「厳寒の冬」続いたアルトコイン市場、2019年のBTCドミナンスは17%上昇

仮想通貨市場における時価総額のうち、ビットコインの割合がどれくらいを占めているかを示すドミナンス(市場占有率)は年間通して上昇し、記事執筆時点で69%付近に位置している。
ビットコインのドミナンスは、2017年ごろからアルトコイン価格が急騰したことで急低下し、仮想通貨市場全体がバブルとして過熱した2017年末にはドミナンス35%前後まで低下した。
その後、バブルが弾けて多くの銘柄が大暴落。米証券取引委員会(SEC)による、多数のICOに係る違法判断及び規制強化による逆風に加え、巨額の資金調達を行なった仮想通貨プロジェクトの中に詐欺まがいのものが多くあったことが周知されると、アルト市場から資金が流出。
仮想通貨市場全体に先行き不透明感が強まる中、基軸通貨であり、相対的に好調に推移するビットコインに一極集中する「アルトドレイン現象」などで一層の冷え込みを見せた。
これに並行してビットコインのドミナンスは、2018年初頭から多少の変動はありながらも継続して上昇する形となり、一時70%を超えるまでに達している。これは2017年6月以来の水準であり、およそ18ヶ月ぶりの事態だ。
先述した通り、詐欺被害が多発したことで、世界各国でICOに対する取り締まりが厳しくなったことも、アルトコイン市場の冷え込みを加速させる一因となっている。

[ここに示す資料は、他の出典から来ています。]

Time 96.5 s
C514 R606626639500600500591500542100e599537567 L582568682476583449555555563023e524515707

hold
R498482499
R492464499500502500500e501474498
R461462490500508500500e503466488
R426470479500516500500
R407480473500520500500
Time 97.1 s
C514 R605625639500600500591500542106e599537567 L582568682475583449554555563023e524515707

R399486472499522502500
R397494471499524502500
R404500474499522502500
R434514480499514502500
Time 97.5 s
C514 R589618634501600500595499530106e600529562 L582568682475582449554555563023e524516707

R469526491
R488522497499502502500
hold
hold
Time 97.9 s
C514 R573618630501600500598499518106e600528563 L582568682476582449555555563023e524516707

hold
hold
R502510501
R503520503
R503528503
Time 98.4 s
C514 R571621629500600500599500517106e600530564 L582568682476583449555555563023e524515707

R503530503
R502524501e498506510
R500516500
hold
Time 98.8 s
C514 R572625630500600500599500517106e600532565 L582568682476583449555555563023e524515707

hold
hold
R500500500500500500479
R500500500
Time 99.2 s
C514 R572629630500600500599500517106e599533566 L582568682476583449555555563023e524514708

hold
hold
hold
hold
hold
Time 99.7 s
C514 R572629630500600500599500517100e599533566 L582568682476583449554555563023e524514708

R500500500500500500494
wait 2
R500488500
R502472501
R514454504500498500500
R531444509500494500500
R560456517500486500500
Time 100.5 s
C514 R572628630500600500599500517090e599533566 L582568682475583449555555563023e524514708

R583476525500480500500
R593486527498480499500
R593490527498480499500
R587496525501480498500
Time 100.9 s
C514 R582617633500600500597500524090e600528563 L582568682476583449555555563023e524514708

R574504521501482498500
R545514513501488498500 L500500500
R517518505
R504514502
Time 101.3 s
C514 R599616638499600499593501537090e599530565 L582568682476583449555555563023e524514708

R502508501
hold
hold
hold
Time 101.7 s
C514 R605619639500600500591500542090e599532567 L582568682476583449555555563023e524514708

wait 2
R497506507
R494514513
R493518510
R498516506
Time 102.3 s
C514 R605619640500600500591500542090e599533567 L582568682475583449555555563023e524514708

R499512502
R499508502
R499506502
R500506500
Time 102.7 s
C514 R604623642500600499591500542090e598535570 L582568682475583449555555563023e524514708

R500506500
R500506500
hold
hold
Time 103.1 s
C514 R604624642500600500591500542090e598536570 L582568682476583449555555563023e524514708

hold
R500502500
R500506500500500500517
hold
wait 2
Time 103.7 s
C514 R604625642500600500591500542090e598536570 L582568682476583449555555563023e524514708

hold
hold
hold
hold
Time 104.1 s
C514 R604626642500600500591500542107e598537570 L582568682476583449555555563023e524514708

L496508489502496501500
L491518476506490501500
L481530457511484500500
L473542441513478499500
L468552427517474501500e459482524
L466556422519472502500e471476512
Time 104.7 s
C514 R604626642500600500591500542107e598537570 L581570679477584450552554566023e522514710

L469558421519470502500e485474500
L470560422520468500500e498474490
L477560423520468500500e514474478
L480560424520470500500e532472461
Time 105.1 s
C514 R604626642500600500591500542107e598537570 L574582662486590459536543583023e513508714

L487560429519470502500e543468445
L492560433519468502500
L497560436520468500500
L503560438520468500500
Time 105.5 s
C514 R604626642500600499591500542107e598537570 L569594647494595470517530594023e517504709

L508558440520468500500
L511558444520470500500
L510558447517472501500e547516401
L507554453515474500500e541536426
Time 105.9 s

米SEC(証券取引委員会)は10月に、仮想通貨EOSの発行企業「Block.one」に対して、未登録のICOを行なっていたとして総額2,400万ドルの罰金を課したことを公表している。
同じくICOを行った人気メッセンジャーアプリ「テレグラム」の仮想通貨「Gram」に関しては、有価証券に当たるか否かを巡ってSECと運営側が対立し、裁判は2020年2月まで持ち越された。
また、ドミナンスを計算する際に通貨の流動性を考慮すると、ビットコインのドミナンスは実質的に90%に達しているとの指摘もある。